1 September 2008...8:59 pm

The insanity surrounding a few measly billboard signs

Austin Cline points out that CBS Outdoor has some strange notions regarding the Imagine No Religion billboards being put up by the Freedom from Religion Foundation: they can’t be placed near schools or churches. The school bit, by the way, basically means that they are equating the promotion of freethinking as tantamount to promoting alcohol.

I’ll just sit here for a moment while y’all get the WTF’s out of your system.

But wait! It gets better! There’s reactions to these billboards, see, and something funny emerges. Cline gives us this bit from the AZ Central article:

Bob Mitchell, senior pastor at Central United Methodist Church, on Central Avenue near McDowell Road, said he’s also noticed an increase in atheist activism. “I don’t have a problem with people expressing their points of view in public,” Mitchell, whose congregation has around 420 members, said.

Mitchell said he hoped there would be no backlash against the billboards but wouldn’t be surprised if there was. “I would prefer that there was serious tolerant dialogue that might emerge from this publicity campaign because it is much needed,” he said.

But state Sen. Linda Gray, who represents the Northwest Valley, was more critical of the organization and its billboard ads.
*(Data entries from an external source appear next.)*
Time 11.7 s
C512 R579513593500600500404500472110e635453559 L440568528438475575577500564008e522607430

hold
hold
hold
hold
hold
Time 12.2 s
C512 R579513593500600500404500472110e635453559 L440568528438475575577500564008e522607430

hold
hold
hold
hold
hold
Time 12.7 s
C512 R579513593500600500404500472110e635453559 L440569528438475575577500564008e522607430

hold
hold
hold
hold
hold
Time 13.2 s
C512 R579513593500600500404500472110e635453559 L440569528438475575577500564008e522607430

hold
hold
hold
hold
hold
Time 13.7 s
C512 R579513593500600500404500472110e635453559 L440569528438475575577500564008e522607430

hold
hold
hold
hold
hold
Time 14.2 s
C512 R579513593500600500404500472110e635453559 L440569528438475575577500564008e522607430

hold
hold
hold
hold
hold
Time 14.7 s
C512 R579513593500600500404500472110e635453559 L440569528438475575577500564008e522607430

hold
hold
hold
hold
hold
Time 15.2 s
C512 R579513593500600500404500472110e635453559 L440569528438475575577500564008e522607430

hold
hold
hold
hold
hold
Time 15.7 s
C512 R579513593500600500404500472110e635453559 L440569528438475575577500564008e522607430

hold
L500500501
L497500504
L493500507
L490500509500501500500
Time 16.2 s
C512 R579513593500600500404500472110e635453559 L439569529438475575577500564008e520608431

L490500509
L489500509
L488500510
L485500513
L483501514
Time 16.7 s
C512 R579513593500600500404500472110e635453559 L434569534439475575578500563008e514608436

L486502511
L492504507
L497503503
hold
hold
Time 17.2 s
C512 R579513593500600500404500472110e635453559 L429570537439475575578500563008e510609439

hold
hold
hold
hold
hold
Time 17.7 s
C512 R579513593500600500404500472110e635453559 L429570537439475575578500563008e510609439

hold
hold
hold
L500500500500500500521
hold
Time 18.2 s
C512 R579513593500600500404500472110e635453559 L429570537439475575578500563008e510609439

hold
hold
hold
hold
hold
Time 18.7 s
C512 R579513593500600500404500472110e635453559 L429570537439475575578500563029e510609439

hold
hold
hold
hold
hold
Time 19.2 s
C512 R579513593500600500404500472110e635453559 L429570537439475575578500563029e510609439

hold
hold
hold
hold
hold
Gray, a Republican, thinks the signs will be offensive to those who believe in God. “The FFRF fails to acknowledge history which recognized the strong Christian commitment of those who attended the Constitutional Convention,” she wrote in an e-mail.

After that, all I can say is “pretty much what Cline says.” I mean, really. I think I just got another example to add to my Why I Dislike Politicians list. And that Bob Mitchell guy? Class act. A dude who gets free speech and the processes of civil society. Chalk him up as one of the good, decent religious folk.

It’s an amazing social experiment, though, these billboards. Some of you no doubt recall the Philadelphia signs, put up by a coalition of freethinking organizations, that simply noted for people who didn’t believe in God that they weren’t alone. The reaction from some quarters was to equate it with an attack on religion. These Freedom From Religion signs are pretty much of a similar stripe — in this case, they simply pose a possibility. There’s no frothing at the mouth, no angry words, merely a thought. That is enough to spark howls of outrage from some sectors. Especially if said sectors are yokel politicians trying to get themselves on the news.

Funny thing is, here in Tucson I see religious billboards on a regular basis. Heck, there’s one just over on 1st Avenue that I see everytime I go to the Ghetto Fry’s. Want to know how offended and freaked out it makes me? Can you guess?

Yeah. Exactly. Free society, freedom of speech. So it’s actually a beautiful thing to see other opinions being expressed publically. It’s the system at work. It’s nice to see that there’s religious folk who get that atheists have that right, too.